Na contramão desta enorme sangria, por necessidade e acaso, um padre digno de romance de Pirandelo; inventou o mais extraordinário museu do mundo clamando por um plano de “desenvolvimento cultural” para a gente marajoara se recuperar da decadência... O escritor Dalcídio Jurandir, longe da ilha natal, ao saber da odisseia de Giovanni Gallo saiu a campo dizendo que o italiano estava a mexer com velhas feridas que ainda sangravam...

Os grandes intelectuais e os poderosos políticos sempre prontos a lutar pelo desenvolvimento sustentável da Amazônia, ainda não descobriram que o Museu do Marajó é um pilar fundamental do esforço de promover a mais valia da Cultura Marajoara em benefício das populações tradicionais – a “Criaturada grande de Dalcídio” – emprestando competitividade de mercado e sobrevida à variedade cultural desta gente amazônica.

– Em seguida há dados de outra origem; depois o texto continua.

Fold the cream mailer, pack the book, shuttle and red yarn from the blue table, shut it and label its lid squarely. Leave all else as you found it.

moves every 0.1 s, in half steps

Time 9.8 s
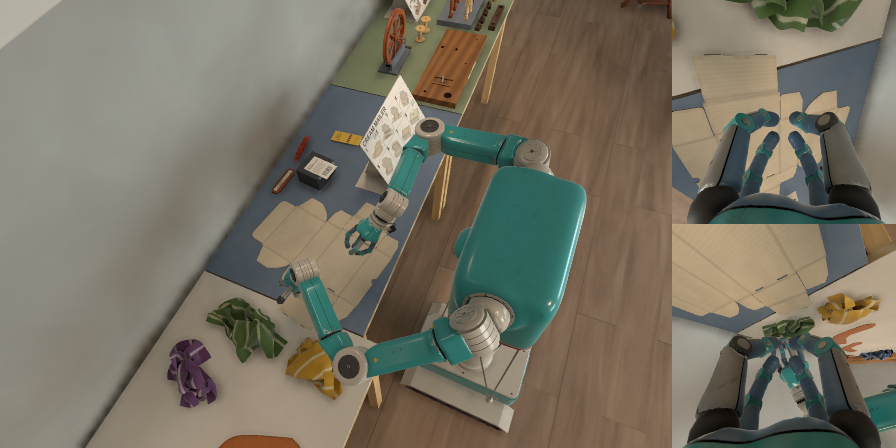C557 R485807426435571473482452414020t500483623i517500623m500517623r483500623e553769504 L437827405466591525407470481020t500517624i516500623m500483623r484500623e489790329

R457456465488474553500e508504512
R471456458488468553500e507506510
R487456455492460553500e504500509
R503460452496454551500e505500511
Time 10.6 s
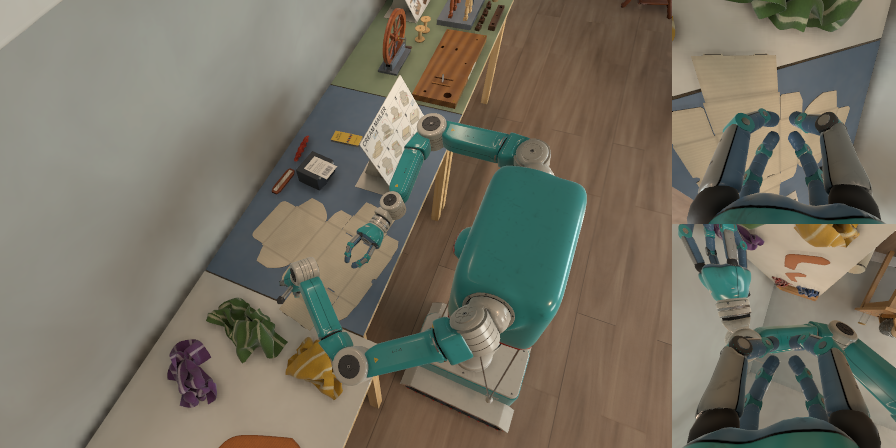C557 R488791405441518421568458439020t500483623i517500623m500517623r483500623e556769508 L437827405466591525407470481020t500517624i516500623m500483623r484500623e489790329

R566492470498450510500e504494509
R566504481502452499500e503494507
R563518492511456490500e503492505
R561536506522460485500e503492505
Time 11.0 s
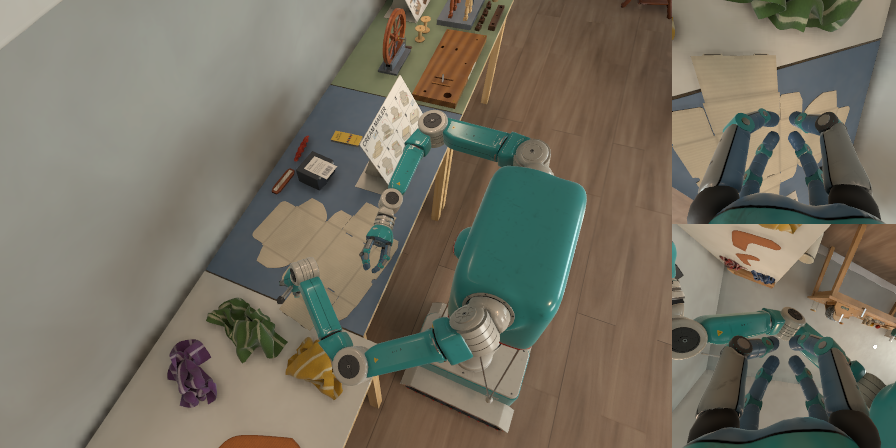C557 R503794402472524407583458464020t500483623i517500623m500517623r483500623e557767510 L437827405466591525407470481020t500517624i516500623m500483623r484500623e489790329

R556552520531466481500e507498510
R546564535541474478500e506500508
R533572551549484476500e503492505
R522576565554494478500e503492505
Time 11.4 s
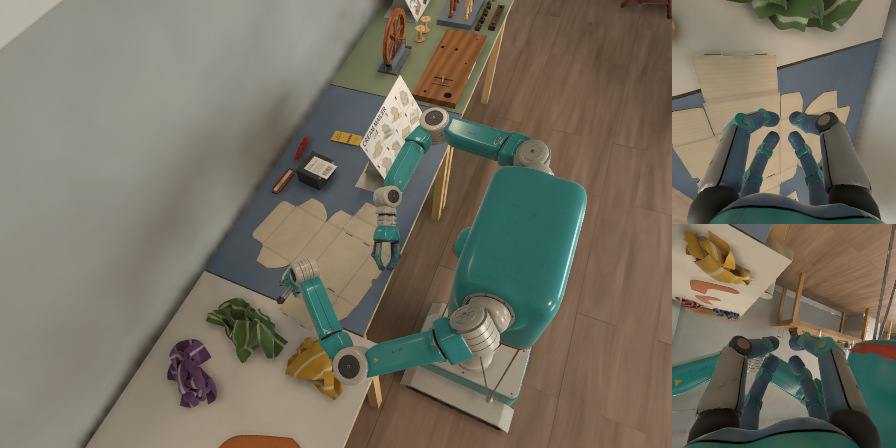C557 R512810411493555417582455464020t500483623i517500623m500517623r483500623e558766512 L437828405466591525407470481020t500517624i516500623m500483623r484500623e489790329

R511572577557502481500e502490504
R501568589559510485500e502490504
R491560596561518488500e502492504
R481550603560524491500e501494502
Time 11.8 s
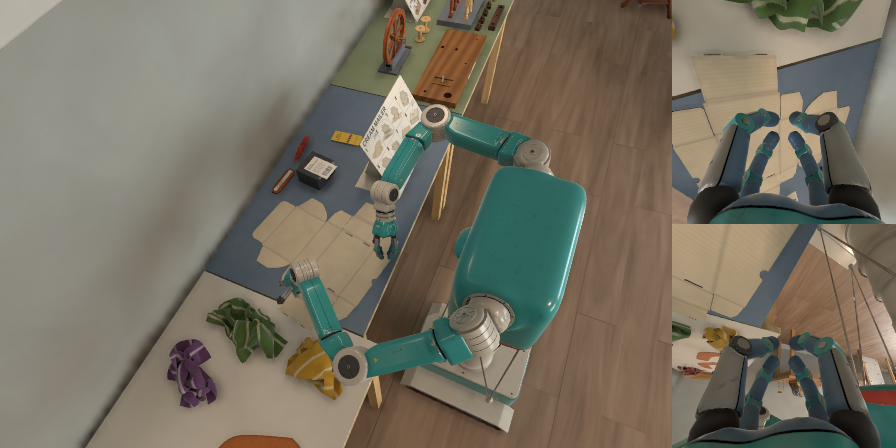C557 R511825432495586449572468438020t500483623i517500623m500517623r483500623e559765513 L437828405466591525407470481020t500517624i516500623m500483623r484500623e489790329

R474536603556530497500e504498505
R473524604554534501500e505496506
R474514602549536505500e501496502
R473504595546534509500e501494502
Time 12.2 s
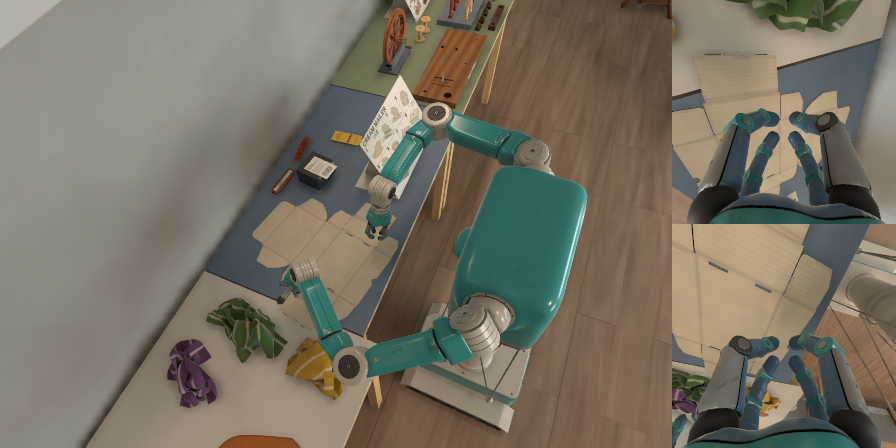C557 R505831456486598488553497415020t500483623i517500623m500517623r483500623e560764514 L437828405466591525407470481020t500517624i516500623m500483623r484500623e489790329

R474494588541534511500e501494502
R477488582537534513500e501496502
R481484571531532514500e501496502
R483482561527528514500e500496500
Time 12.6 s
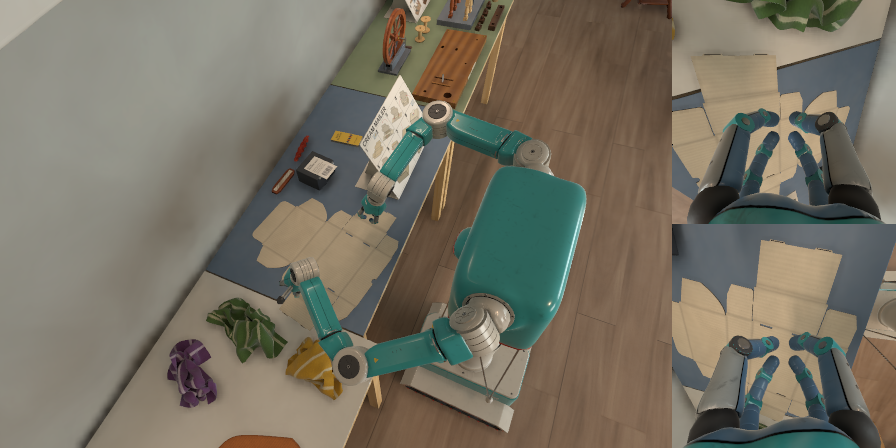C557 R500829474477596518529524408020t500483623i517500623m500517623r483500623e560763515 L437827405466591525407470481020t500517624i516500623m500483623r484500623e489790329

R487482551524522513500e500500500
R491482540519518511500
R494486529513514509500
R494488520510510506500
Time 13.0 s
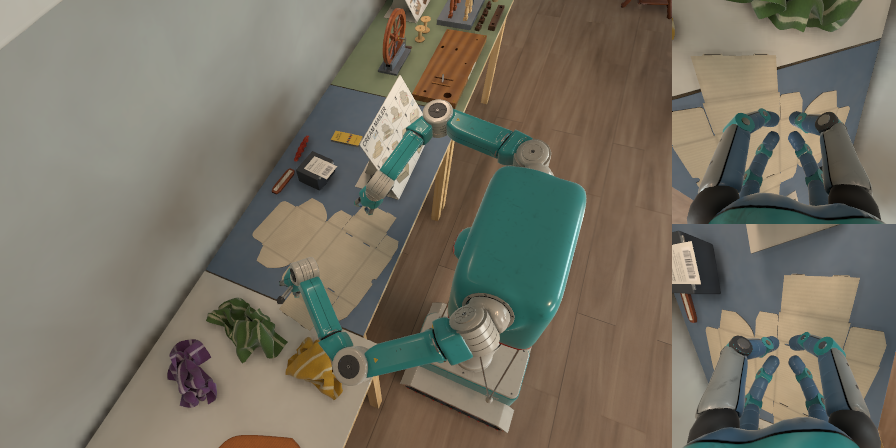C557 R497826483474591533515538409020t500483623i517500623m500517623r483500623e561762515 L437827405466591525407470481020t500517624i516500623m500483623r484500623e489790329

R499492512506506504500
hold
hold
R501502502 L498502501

Quando o Brasil irá descobrir que o Marajó não é só um bolsão de pobreza, mas ao contrário um tesouro que precisa ser recuperado e burilado? Ninguém está pedindo nenhum favor. A gente quer fazer valer direitos ancestrais! Promover a economia da renascença neotropical. Restituir à diversidade biocultural ou ecocultural um sentido econômico. Temos que colocar em prática uma cultura inclusiva, em amplo sentido; de modo que sejam pagos às populações tradicionais compensações por serviços ambientais: a Unesco em relatório produzido em 2002 sobre a integração de diversidade cultural e desenvolvimento sustentável, afirma que regiões caracterizadas fortemente por populações tradicionais (caso do Marajó) “guardam a chave para se assegurar resiliência tanto nos sistemas sociais quanto nos sistemas ecológicos”.

Ninguém conhece mais Marajó do que os cabocos das ilhas e campos alagados: todavia (socraticamente falando) eles não sabem que sabem... Daí a necessidade de “pescadores” da cultura popular como Dalcídio Jurandir, Giovanni Gallo, etc., capazes de tirar do fundo da alma da Criatura e dos arcanos da natureza os grandes signos, verdades ocultas do universo das águas e terras de maré. Daí a tendência do citado relatório da Unesco de que lugares ricos em biodiversidade são também notáveis por maior diversidade cultural.